The light is fleeting, even when we're here for our very short time but I'll bet Ern and his family were glad for the extra light Ern saw.
And you'd have us believe it's the drugs fault.
Let Ern will show you the light..
No, with the high dropout rate in the placebo group it looks like this fragile group of participants had other things going on.
Covid was ruled out in some dropout cases but the drug doesn't automatically become suspect as further inspection reveals.
Alzheimer's patients have more challenges than most, for them to continue to take the drug while experiencing dizziness is a lot to ask.
But as Ern Heaven pointed out in his video, the experience of slipping into the netherworld of Alzheimer's wasn't pleasant either.
Does anyone have a link to the Ern Heaven video? I think it would be helpful to review that, it's been so long since we've seen it.
Then, after watching Ern a few times, I urge you to continue your crusade extolling the safety of Mab drugs.
Those drugs, Mabs, have a horrible safety record.
The safety record for Anavex Blarcamesine is unparalleled in Alzheimer's drugs. The oral administration is superior and it doesn't require extensive, expensive follow ups to try and protect patients.
2 drugs are being offered to people but no one wants them and no doctors want to prescribe them.
I'm just saying, ask the EMA if THEY WANT TO WAIT for the OLE extension. Which some have pointed out here isn't that critical, except for the safety factor which hasn't been a big deal.
No where near the risk associated with the APPROVED DRUGS.
Just wondering, is it forbidden to ask if a provisional approval is possible?
The EMA is aware of the OLE but remember Janet Woodcock talking about the great need for SOMETHING, anything for people demanding a drug? What was that, 3 years ago? Still no drug, to speak of?
Anavex could put something in front of the EMA, then let them decide if it is enough. Why should Dr. M's overly conservative, You'll understand why we did it this way..., timeline hold back relief for millions?
Let those whose decision it is at least have the option to say, OK, go ahead but understand if the OLE is a disaster then some adjustments will have to be made. If the OLE is OK, not great, just OK, then full speed ahead.
It's all about safety and I really don't see the great risk with compassionate use folks on it for 4 years
It surely wouldn't hurt.
Yes, how about Anavex keeps them apprised of the data as it becomes available and will submit as an appendum?
There is an urgency here.
Having seen the data the EMA is positive towards Anavex, requesting it ask for Full Approval for Alzheimer's Disease.
Without pushing it too far I wonder if Anavex needs to dot every i and cross every T? They have a hungry willing market begging for what they have. Would it be foolish to assume the EMA would like to have something in front of them they can approve? And won't be scrutinizing minutia with artificial intelligence?

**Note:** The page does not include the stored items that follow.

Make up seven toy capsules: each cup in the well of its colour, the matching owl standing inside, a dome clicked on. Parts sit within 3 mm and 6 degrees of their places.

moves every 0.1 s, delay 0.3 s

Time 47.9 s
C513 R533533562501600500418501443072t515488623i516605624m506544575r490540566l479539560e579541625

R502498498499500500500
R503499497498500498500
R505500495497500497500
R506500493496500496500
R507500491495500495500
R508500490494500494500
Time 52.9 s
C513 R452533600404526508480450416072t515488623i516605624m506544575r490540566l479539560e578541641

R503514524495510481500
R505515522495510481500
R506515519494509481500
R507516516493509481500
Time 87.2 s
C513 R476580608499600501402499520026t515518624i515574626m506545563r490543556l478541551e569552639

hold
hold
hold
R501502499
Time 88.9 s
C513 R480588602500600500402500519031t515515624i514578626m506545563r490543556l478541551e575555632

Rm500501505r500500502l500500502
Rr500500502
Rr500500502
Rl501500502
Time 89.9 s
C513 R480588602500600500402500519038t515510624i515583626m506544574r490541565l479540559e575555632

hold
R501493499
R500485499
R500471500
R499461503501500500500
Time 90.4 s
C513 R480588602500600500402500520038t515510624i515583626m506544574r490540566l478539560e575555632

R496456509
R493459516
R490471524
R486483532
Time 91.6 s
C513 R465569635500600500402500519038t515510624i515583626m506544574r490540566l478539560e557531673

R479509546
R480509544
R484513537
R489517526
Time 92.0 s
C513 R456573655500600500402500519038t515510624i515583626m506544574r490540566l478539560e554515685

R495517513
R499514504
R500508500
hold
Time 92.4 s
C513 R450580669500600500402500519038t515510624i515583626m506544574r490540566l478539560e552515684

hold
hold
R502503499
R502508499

Would it be foolish to assume some at the EMA would also like to start taking 30mg of Blarcamesine before year end?
I don't know how these things go but I don't think Anavex needs to ask for any favors to expect Blarcamesine to be approved.
Does Anavex need to include the OLE data?
Blarcamesine will be approved by the EMA.
The barrier that Lec, Adu, Doncorleonamab faced isn't the incremental reduction in decline, its the awful adverse side effects. Brain bleeding ARIA, swelling, death. Those are big turn offs.
Had approval been sought before the EMA had seen Anavex data, there might have been a greater chance for the Mab approval but why offer an inferior drug that can kill you to people when there is a better, safer alternative that doesn't require infusions, MRI's, etc..
--EF Hutton Initiates Anavex Life Sciences at Buy With $46 Price Target
That would make sense and agree, God Bless. Also, the EMA.